En el pasado, cuando los soldados italianos sostenían cruenta batalla contra los árabes, llevaban entre los dientes panecillos en forma de media luna, con la clara intención de hollar un símbolo sagrado para el Islam. Así, la trituraban ante la mirada encendida de los fieles.
La Luna ha sido símbolo religioso ancestral, de feminidad, fertilidad u oscuridad, punto de referencia incluso para hablar del nacimiento de la filosofía. Claro, el andar en la noche iluminado por una uña blanca o una esfera ambarina, es el contrapunto para el pensamiento.
Se llama lunáticos a quienes abandonan el territorio de la razón. Los poetas le escriben a la Luna, los músicos, las artes visuales la representan y en ciertas tradiciones todavía se dice que si una mujer está en su Luna, es decir, cuando la sangre desciende de su útero, es tan poderosa, tan limpia y tan pura que no lo necesita, por ello no debe ingresar al ritual de temazcal, empleado para purificar el cuerpo. Y es que el temazcal es el gran útero y por tanto el universo, es la mujer misma.
Ítalo Calvino posee un extraordinaria narración en donde al navegar hasta cierto punto, dirigiendo una alta escalera, hay un momento en el que la Luna está tan cerca que puede escalarse hasta llegar a ella.
Desde que tengo uso de recuerdos -prefiero decir esto en vez de decir “uso de razón”-, la Luna en su esencia femenina me ha sido mostrada por más hombres que mujeres, ¿será una fascinación presentida sobre alguna emoción que no logran develar?
Yo a veces la olvidaba y eran los hombres quienes me la devolvían. El primero fue mi padre; con sus catalejos me invitaba a ver la Luna mientras ponía algo de música en su grabadora. Mi madre, por enseñanzas de mi abuelo, sembraba o plantaba árboles con la Luna nueva.
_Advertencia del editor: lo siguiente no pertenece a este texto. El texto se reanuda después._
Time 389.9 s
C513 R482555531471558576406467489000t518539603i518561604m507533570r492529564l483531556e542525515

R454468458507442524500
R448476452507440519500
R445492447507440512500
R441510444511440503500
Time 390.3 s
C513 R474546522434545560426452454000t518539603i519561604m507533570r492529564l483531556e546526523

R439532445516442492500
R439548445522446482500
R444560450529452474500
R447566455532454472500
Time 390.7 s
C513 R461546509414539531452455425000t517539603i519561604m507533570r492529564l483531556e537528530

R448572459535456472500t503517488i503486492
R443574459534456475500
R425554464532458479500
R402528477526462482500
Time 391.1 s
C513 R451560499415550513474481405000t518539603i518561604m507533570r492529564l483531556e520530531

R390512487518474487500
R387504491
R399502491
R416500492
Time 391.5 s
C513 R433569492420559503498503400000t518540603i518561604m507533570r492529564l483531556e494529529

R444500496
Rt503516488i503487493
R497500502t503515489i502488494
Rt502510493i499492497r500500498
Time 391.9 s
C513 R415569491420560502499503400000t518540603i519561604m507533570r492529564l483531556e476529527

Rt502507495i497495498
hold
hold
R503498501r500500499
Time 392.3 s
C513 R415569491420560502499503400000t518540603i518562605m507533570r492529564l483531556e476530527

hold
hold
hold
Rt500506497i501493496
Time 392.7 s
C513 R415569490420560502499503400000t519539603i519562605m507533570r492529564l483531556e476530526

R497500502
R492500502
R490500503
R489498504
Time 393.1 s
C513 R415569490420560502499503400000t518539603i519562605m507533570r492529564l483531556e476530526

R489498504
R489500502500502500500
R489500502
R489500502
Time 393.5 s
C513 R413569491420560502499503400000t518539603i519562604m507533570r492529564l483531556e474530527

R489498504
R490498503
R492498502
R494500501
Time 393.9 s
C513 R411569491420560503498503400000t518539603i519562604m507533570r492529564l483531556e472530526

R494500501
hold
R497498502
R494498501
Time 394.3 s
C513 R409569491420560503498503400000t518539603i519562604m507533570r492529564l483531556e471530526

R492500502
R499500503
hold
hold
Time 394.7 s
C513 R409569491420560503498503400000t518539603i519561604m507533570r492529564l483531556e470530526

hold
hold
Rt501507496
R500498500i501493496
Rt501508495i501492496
Así que incluso su presencia invisible me hablaba de ella.
Tiempo después la Luna se convirtió en un apellido que escribía a diario, digamos que eran tan constante el diálogo con la palabra que designa a este satélite, que en cierto modo perdió su brillo. Así fue hasta una noche en la que un hombre me llevó a contemplar la Luna y las estrellas en un aire a punto de congelación con olor a pinos. Estuvimos allí, mirando el cielo. Ahora la Luna se convirtió en una forma de recordarlo.
A veces mi padre, cuando se enojaba, decía que se le había subido el apellido. Y cuando me abstraigo tanto en la escritura o en el trabajo y suceden cosas que me pasan inadvertidas, me digo y me dicen a manera de explicación: “ay Luna, andas en la Luna”; deberá ser, algo dentro mío mirará siempre hacia la Luna y menos a los asuntos inmediatos.
Recientemente la Luna dio forma a un día a la inversa. Estuvo presente en todo su espíritu ámbar, en dos ocasiones en las que estuve en desiertos remotos. Allí estaba como imposible sol blanco que vi ascender como lo hace la esfera solar; luego cayó en el horizonte, con una puesta lunar que todavía traigo en la punta de mis ojos.
Y cuando fui madre, a mi hija automáticamente la nombraron Luna creciente, un Luna que ya es Luna entera. Ambas compartimos un pequeño hallazgo que me aluniza en esta dimensión: saber que somos solo visibles en relación con el otro, en la mirada y convivencia con el otro, pues si bien la Luna rige sobre mareas y los ojos enamorados o delirantes, solo es evidente gracias al fulgor del Sol. Y cuando no, la Luna permanece oculta, vibrando en su ser o fascinando con su oscuridad que se tiñe de rojo en los eclipses, cuando finalmente se vuelve argolla que platea.